Onondaga County lawmakers propose term limits for county comptroller
County voters could soon decide whether the comptroller gets capped at three terms, a change that would reshape who oversees Onondaga County finances.

Onondaga County lawmakers are moving toward a vote on whether the county’s chief financial watchdog should face term limits, a change that would put the office of comptroller on the November 2026 ballot if the charter process clears its next hurdles.
The proposal, sponsored by Majority Leader Nodesia Hernandez of the 17th District, would limit any person elected county comptroller after Jan. 1, 2027, to three consecutive four-year terms. Service before that date would not count toward the cap, and partial terms would be excluded as well. The ballot language would ask voters whether to impose a limit of three consecutive four-year terms on the office of County Comptroller.

That detail matters because the change would not reach back and erase prior service. It would reset the clock for future elections, leaving the current history of the office outside the term-limit tally. Marty Masterpole, first elected county comptroller in 2019 and reelected in 2023, would not be affected by the proposed cap unless future election rules change again.
The comptroller is not a ceremonial post. Onondaga County describes the office as an independently elected position that leads the Department of Audit and Control, monitors financial transactions, and serves as a check on fiscal integrity and accountability. In a county where residents rely on those audits to help safeguard public money, the question is not just who wins the office, but how long one person should be able to hold that power.
The Legislature is expected to vote in July, during its regular session on the first Tuesday of each month. If the measure passes the Legislature, it would still need to survive County Executive Ryan McMahon’s veto pen. A veto would put the burden back on lawmakers, who would need a two-thirds majority to override.
Timing is tight. The county’s own charter language says the proposal must clear the process before the beginning of August to make the November ballot. That places the comptroller fight squarely inside a broader debate over how Onondaga County divides power between elected offices and the voters who can reset those rules.

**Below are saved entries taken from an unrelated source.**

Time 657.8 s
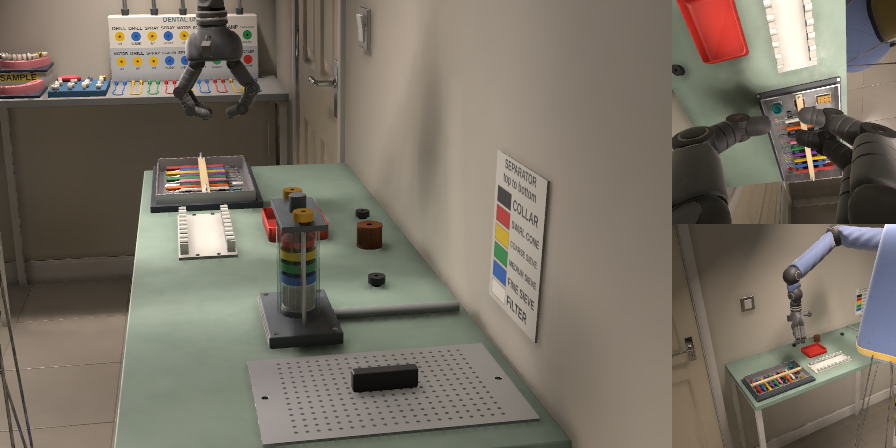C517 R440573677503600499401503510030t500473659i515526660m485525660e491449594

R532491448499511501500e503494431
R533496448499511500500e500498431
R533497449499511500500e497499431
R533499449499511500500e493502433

The proposal comes after Democrats took control of the Onondaga County Legislature for the first time in 46 years and after voters approved a separate county-legislator term-limit change in 2025. Republicans argued in the earlier charter fight that term limits were being rewritten selectively, while County Attorney Robert Durr said the broader package had not been properly reviewed and could conflict with state law. If this comptroller measure reaches voters, it will be another test of whether county charter changes are genuine reform, or another round of political rule-making dressed up as good government.